Синтез нейрофизиологии, психогенетики, этологии и других наук привёл к формированию эволюционной психологии – области знания, объясняющей, как и почему человечество приобрело способность к любви, или к альтруизму, или к религиозным переживаниям: какое именно давление естественного отбора, какие конкретно изменения в генетически запрограммированной структуре мозга привели к тому, что подобные высшие психические функции оказались полезными для наших предков. О некоторых недавних достижениях эволюционной психологии рассказал биолог Александр Марков.

Справка STRF.ru:
Марков Александр Владимирович, биолог, специалист по теории эволюции, ведущий научный сотрудник лаборатории высших беспозвоночных Палеонтологического института РАН. Широкую известность Марков приобрёл благодаря своей популяризаторской работе: он создал сайт «Проблемы эволюции», написал книгу «Рождение сложности» (финалист премии «Просветитель» этого года) и регулярно выступает с публичными лекциями. Одна из них, «Происхождение разума, эмоций и морали», прошла в четверг, 25 ноября, в Дарвиновском музее в рамках публичных чтений, посвящённых столетию журнала «Природа»

strf-persone-markov3_600.jpg Александр Марков: «Все аспекты нашей психики, включая самые высшие, такие как мораль, имеют вполне материальную нейрофизиологическую основу»

Знания о собственном происхождении человечество получает с помощью трёх наук. Первые две, палеоантропология и генетика, всем известны: первая рассказала нам о том, как выглядели и чем занимались наши предки в последние шесть миллионов лет, а вторая ищет и находит отличия нашего генома от генома шимпанзе и выделяет среди этого жалкого 1 процента нуклеотидных пар единичные значимые изменения. Третья наука сформировалась недавно (хотя была предсказана Дарвином 150 лет назад) и называется эволюционной психологией.

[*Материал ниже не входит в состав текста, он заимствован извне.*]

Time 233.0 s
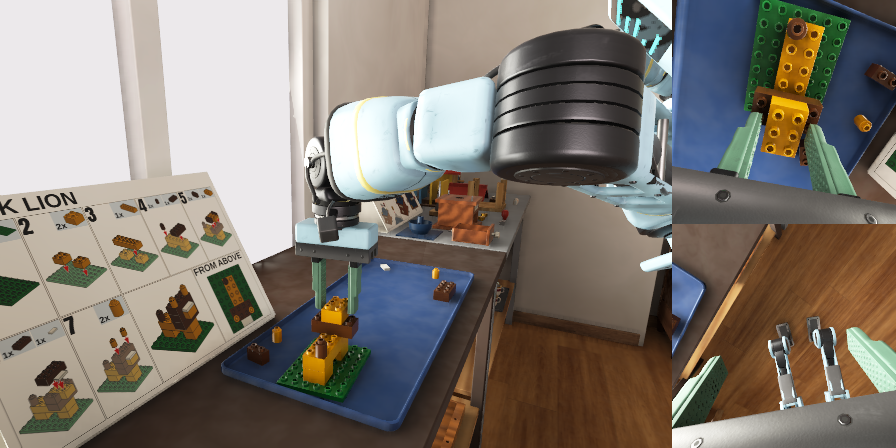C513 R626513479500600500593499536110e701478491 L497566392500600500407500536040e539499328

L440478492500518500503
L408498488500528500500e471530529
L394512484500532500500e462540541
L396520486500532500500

В начале лекции учёный отмечает, что специалисты, применяющие эволюционный подход к изучению человеческого поведения, постоянно подвергаются нападкам со стороны плохо образованных общественных, политических и религиозных деятелей и цитирует статью из журнала Nature – ответ на антиэволюционные высказывания американских политиков:

«И тело, и разум человека произошли путём эволюции от более ранних приматов. Способ человеческого мышления свидетельствует о таком происхождении столь же убедительно, как и строение и работа конечностей, иммунной системы или колбочек глаза. Это относится не только к механизму работы нейронов, но и к различным аспектам нашей морали».

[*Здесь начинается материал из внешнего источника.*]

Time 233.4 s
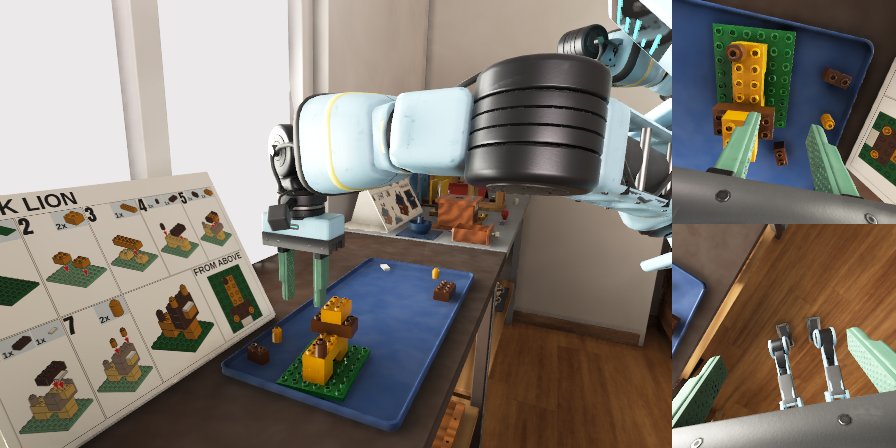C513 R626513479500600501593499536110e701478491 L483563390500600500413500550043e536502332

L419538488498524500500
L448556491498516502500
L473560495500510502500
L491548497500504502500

Уверенность учёных в эволюционном происхождении «души» основана на огромной совокупности данных нейрофизиологии, генетики поведения, этологии и других дисциплин. Можно выделить четыре основных направления исследований, подтверждающих, что человеческое поведение может рассматриваться как результат эволюции. Во-первых, существует нейрофизиологическая основа поведения: с любой психической функцией связаны конкретные зоны мозга. Во-вторых, ещё одна новая наука – психогенетика – уже накопила большой массив данных, демонстрирующих связь между генотипом и поведением индивида. Если добавить к ней психоэндокринологию, науку о связи гормонов и поведения, то от «нас самих» останется совсем мало. В-третьих, грань между человеком и животными, о которой так много говорили в XX веке, с каждым годом всё больше размывается. И наконец, эволюционная психология обладает самым важным признаком науки: на основе накопленных ею данных можно строить теории и проверять их экспериментально.

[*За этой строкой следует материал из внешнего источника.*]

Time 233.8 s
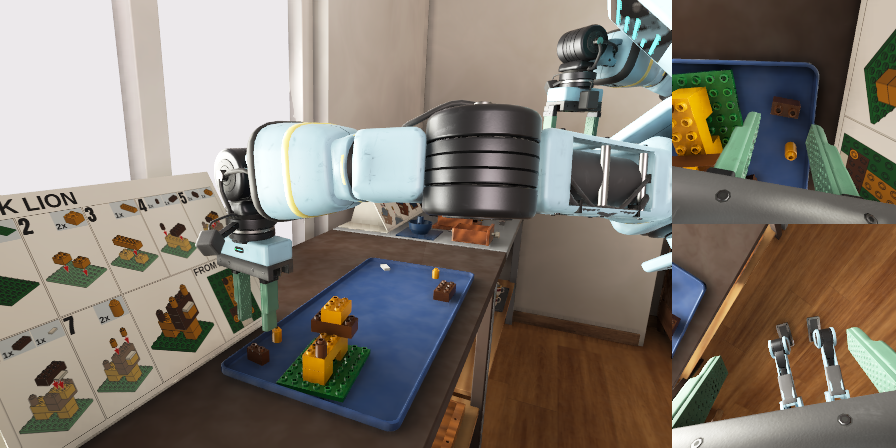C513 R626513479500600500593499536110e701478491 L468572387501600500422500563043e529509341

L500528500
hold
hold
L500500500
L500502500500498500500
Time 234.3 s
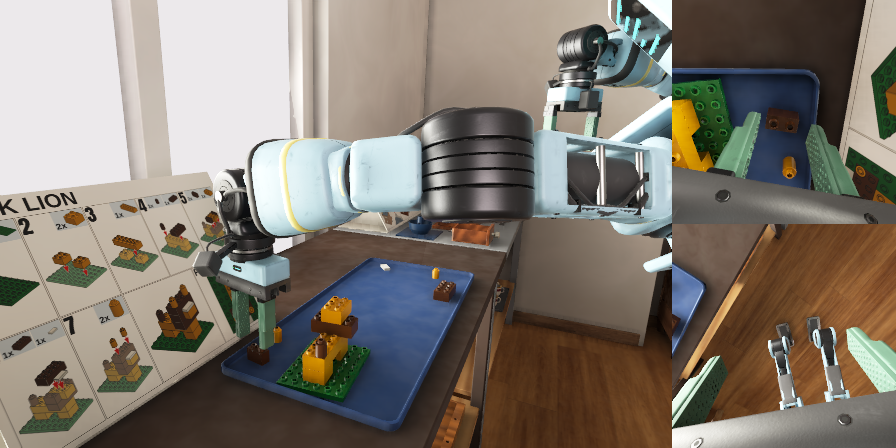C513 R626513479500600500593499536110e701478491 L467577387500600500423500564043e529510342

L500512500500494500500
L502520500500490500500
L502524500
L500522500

strf-poezda_600.jpg Перевести железнодорожную стрелку – пожертвовать одним ребёнком и спасти пятерых. Столкнуть человека на рельсы – пожертвовать одним и спасти пятерых. С точки зрения человека с повреждением вентромедиальной префронтальной коры, эти ситуации абсолютно идентичны. Слайд из презентации Маркова

Способность проявлять какое бы то ни было поведение обеспечивается нашим мозгом. При неполадках в работе мозга нередко нарушается и поведение. Марков рассказывает о людях с повреждением определённого участка мозга – вентромедиальной префронтальной коры. У них полностью сохранён интеллект, но исчезает способность к сопереживанию и чувству вины.

«Такие люди выносят моральное суждение на основе холодного расчёта, то есть они просто рассчитывают, какой из вариантов в сумме даст больше хорошего, меньше плохого. А здоровые люди при этом всегда учитывают ещё и свои эмоции», – поясняет Марков и демонстрирует картинку с поездами.

В этом стандартном психологическом тесте приводятся две ситуации: в первой можно перевести железнодорожную стрелку, чтобы спасти пятерых детей, но пожертвовать одним, также играющим на рельсах, а во второй ситуации единственный способ спасти детей – столкнуть человека с моста, чтобы поезд задавил его и остановился.

«Нормальный человек видит, чувствует, точнее, очень большую разницу между этими двумя ситуациями», – объясняет лектор. Человек с повреждением мозга такой разницы не видит.

Но как случилось, что способность к сопереживанию оказалась эволюционным преимуществом?

Эволюция альтруизма

Сегодня накоплено достаточно данных, чтобы с уверенностью утверждать, что склонность к добрым поступкам определяется не только воспитанием, но и генами. Конечно, отделить одно от другого не так просто (добрые родители будут воспитывать доброту в детях), но всё-таки возможно. Во-первых, существует близнецовый анализ: сравнение поведения генетически идентичных монозиготных близнецов с поведением дизиготных, близких друг к другу не больше, чем любые брат с сестрой, позволяет выявлять признаки, которые контролируются генами. Во-вторых, когда область поиска понятна, можно выявлять статистические связи между поведением и генотипом больших групп людей. Такие исследования показывают, что вариации генов OXTR и AVPR1a, кодирующих рецепторы окситоцина и вазопрессина, достоверно связаны со склонностью людей совершать добрые поступки в ущерб личной выгоде.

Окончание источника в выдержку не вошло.